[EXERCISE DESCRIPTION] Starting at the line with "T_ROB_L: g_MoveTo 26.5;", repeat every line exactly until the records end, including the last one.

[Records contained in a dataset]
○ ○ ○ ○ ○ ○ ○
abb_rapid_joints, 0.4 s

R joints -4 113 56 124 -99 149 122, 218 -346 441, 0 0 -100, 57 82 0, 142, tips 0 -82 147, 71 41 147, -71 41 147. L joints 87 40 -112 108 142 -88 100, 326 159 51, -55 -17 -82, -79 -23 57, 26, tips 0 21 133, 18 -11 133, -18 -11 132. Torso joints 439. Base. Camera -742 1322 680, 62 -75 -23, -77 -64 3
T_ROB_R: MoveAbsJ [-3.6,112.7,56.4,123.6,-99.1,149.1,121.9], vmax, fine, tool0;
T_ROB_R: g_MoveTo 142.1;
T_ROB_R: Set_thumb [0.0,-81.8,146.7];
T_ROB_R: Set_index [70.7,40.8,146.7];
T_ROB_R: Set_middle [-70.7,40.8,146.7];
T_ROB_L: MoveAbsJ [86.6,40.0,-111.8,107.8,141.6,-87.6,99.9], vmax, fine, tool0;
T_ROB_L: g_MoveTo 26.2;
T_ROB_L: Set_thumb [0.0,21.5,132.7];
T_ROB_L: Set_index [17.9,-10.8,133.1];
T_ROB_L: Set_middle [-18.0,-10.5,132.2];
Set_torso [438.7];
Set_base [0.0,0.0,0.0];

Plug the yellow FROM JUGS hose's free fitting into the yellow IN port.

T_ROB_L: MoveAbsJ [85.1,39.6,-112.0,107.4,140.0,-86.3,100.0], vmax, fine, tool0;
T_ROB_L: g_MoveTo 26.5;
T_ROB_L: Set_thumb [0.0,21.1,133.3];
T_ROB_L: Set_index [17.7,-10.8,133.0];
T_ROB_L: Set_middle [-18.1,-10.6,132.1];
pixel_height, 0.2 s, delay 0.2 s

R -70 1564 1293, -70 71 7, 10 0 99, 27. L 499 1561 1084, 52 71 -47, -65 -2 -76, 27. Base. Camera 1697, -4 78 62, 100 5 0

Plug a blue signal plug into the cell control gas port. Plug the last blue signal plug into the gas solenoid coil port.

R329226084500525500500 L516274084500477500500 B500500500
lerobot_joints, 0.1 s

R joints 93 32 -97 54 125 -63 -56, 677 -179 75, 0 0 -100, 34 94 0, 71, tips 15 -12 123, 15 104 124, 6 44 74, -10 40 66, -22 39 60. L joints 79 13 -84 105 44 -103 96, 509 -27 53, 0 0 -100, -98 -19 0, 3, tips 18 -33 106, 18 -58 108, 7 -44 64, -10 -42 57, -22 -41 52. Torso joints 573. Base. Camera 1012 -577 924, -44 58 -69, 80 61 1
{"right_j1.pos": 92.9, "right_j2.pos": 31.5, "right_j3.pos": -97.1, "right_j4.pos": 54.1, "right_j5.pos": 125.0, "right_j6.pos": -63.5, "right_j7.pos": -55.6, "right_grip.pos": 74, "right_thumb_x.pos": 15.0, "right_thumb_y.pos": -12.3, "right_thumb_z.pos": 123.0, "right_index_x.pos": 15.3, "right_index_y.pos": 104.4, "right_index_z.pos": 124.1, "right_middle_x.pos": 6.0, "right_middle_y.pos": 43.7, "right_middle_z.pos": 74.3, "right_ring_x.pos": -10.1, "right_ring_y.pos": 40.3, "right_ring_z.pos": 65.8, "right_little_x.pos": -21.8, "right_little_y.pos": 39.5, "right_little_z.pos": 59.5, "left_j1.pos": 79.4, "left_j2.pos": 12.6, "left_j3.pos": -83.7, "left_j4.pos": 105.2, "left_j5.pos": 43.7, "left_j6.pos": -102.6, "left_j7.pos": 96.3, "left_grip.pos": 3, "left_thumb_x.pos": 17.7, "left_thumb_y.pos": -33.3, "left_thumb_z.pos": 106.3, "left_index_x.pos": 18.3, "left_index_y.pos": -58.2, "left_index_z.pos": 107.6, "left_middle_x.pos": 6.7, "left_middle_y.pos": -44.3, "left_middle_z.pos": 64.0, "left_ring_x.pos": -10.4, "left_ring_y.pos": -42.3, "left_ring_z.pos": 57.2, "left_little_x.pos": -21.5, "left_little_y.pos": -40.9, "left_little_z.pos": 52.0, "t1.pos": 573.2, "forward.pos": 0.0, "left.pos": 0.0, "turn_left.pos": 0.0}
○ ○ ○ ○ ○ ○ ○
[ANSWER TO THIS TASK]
T_ROB_L: g_MoveTo 26.5;
T_ROB_L: Set_thumb [0.0,21.1,133.3];
T_ROB_L: Set_index [17.7,-10.8,133.0];
T_ROB_L: Set_middle [-18.1,-10.6,132.1];
pixel_height, 0.2 s, delay 0.2 s

R -70 1564 1293, -70 71 7, 10 0 99, 27. L 499 1561 1084, 52 71 -47, -65 -2 -76, 27. Base. Camera 1697, -4 78 62, 100 5 0

Plug a blue signal plug into the cell control gas port. Plug the last blue signal plug into the gas solenoid coil port.

R329226084500525500500 L516274084500477500500 B500500500
lerobot_joints, 0.1 s

R joints 93 32 -97 54 125 -63 -56, 677 -179 75, 0 0 -100, 34 94 0, 71, tips 15 -12 123, 15 104 124, 6 44 74, -10 40 66, -22 39 60. L joints 79 13 -84 105 44 -103 96, 509 -27 53, 0 0 -100, -98 -19 0, 3, tips 18 -33 106, 18 -58 108, 7 -44 64, -10 -42 57, -22 -41 52. Torso joints 573. Base. Camera 1012 -577 924, -44 58 -69, 80 61 1
{"right_j1.pos": 92.9, "right_j2.pos": 31.5, "right_j3.pos": -97.1, "right_j4.pos": 54.1, "right_j5.pos": 125.0, "right_j6.pos": -63.5, "right_j7.pos": -55.6, "right_grip.pos": 74, "right_thumb_x.pos": 15.0, "right_thumb_y.pos": -12.3, "right_thumb_z.pos": 123.0, "right_index_x.pos": 15.3, "right_index_y.pos": 104.4, "right_index_z.pos": 124.1, "right_middle_x.pos": 6.0, "right_middle_y.pos": 43.7, "right_middle_z.pos": 74.3, "right_ring_x.pos": -10.1, "right_ring_y.pos": 40.3, "right_ring_z.pos": 65.8, "right_little_x.pos": -21.8, "right_little_y.pos": 39.5, "right_little_z.pos": 59.5, "left_j1.pos": 79.4, "left_j2.pos": 12.6, "left_j3.pos": -83.7, "left_j4.pos": 105.2, "left_j5.pos": 43.7, "left_j6.pos": -102.6, "left_j7.pos": 96.3, "left_grip.pos": 3, "left_thumb_x.pos": 17.7, "left_thumb_y.pos": -33.3, "left_thumb_z.pos": 106.3, "left_index_x.pos": 18.3, "left_index_y.pos": -58.2, "left_index_z.pos": 107.6, "left_middle_x.pos": 6.7, "left_middle_y.pos": -44.3, "left_middle_z.pos": 64.0, "left_ring_x.pos": -10.4, "left_ring_y.pos": -42.3, "left_ring_z.pos": 57.2, "left_little_x.pos": -21.5, "left_little_y.pos": -40.9, "left_little_z.pos": 52.0, "t1.pos": 573.2, "forward.pos": 0.0, "left.pos": 0.0, "turn_left.pos": 0.0}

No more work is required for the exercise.